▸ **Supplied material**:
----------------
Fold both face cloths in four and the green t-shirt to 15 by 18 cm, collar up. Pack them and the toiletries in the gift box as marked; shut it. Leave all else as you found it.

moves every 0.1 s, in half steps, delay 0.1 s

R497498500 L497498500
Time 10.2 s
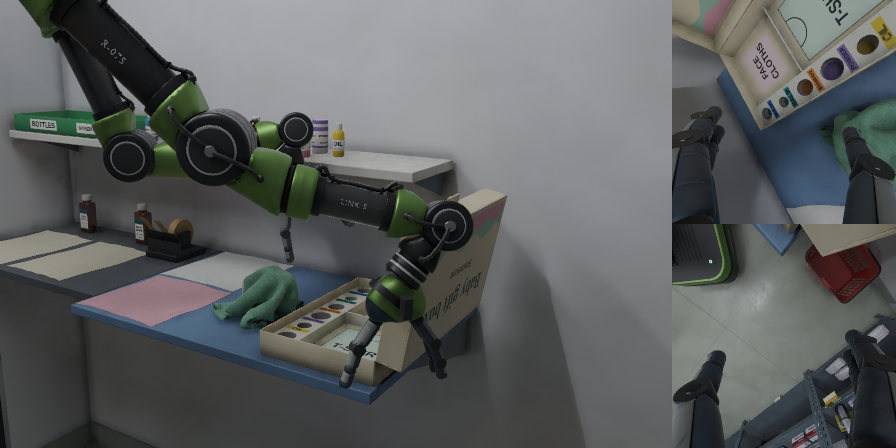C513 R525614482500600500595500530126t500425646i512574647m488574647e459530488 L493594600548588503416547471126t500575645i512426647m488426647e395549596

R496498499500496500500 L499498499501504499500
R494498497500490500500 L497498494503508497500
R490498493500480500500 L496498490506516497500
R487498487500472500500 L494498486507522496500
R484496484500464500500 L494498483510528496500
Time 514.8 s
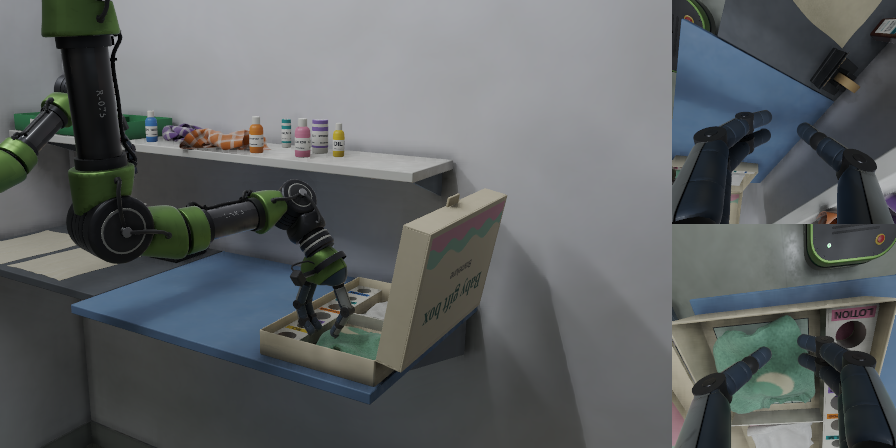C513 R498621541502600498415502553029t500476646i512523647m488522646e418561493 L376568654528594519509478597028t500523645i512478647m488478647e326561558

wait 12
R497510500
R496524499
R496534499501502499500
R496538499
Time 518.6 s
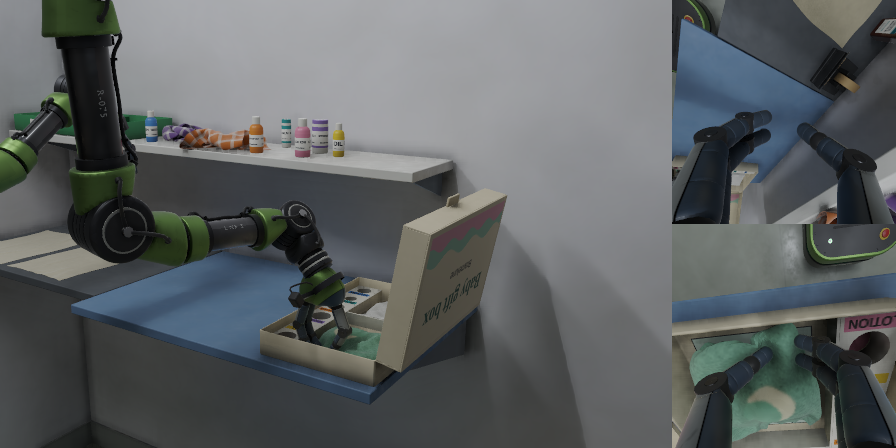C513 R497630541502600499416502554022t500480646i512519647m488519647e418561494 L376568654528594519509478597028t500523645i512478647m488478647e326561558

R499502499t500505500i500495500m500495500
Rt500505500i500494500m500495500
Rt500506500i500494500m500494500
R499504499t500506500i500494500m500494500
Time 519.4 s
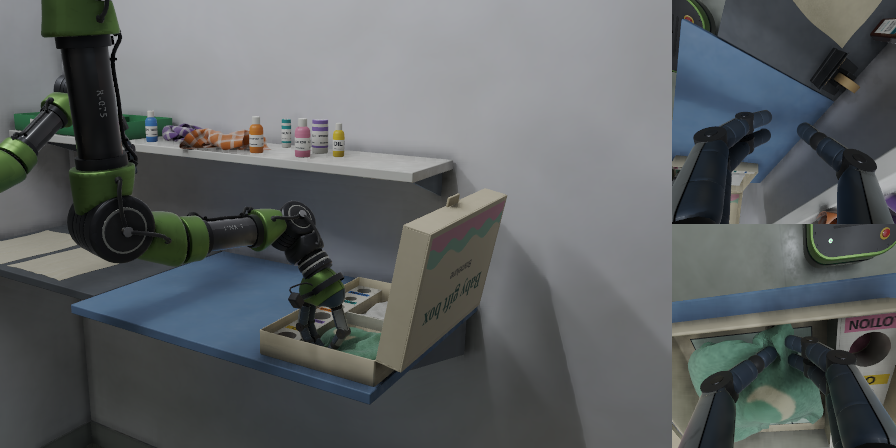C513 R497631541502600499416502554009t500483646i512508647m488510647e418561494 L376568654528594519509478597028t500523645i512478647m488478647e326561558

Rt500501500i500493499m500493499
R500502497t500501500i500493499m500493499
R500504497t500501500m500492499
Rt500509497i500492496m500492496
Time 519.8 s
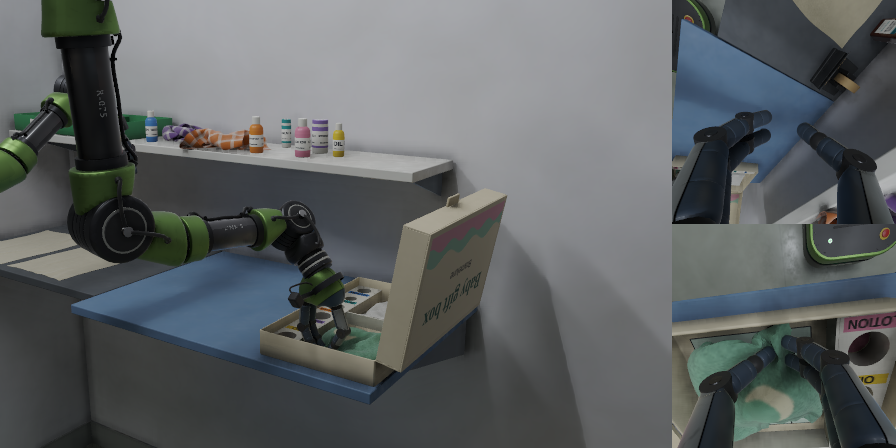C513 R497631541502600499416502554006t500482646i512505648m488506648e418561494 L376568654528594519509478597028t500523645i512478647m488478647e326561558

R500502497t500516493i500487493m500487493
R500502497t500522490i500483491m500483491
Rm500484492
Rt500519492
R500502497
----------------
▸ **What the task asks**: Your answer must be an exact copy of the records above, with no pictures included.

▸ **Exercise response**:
Fold both face cloths in four and the green t-shirt to 15 by 18 cm, collar up. Pack them and the toiletries in the gift box as marked; shut it. Leave all else as you found it.

moves every 0.1 s, in half steps, delay 0.1 s

R497498500 L497498500
Time 10.2 s
C513 R525614482500600500595500530126t500425646i512574647m488574647e459530488 L493594600548588503416547471126t500575645i512426647m488426647e395549596

R496498499500496500500 L499498499501504499500
R494498497500490500500 L497498494503508497500
R490498493500480500500 L496498490506516497500
R487498487500472500500 L494498486507522496500
R484496484500464500500 L494498483510528496500
Time 514.8 s
C513 R498621541502600498415502553029t500476646i512523647m488522646e418561493 L376568654528594519509478597028t500523645i512478647m488478647e326561558

wait 12
R497510500
R496524499
R496534499501502499500
R496538499
Time 518.6 s
C513 R497630541502600499416502554022t500480646i512519647m488519647e418561494 L376568654528594519509478597028t500523645i512478647m488478647e326561558

R499502499t500505500i500495500m500495500
Rt500505500i500494500m500495500
Rt500506500i500494500m500494500
R499504499t500506500i500494500m500494500
Time 519.4 s
C513 R497631541502600499416502554009t500483646i512508647m488510647e418561494 L376568654528594519509478597028t500523645i512478647m488478647e326561558

Rt500501500i500493499m500493499
R500502497t500501500i500493499m500493499
R500504497t500501500m500492499
Rt500509497i500492496m500492496
Time 519.8 s
C513 R497631541502600499416502554006t500482646i512505648m488506648e418561494 L376568654528594519509478597028t500523645i512478647m488478647e326561558

R500502497t500516493i500487493m500487493
R500502497t500522490i500483491m500483491
Rm500484492
Rt500519492
R500502497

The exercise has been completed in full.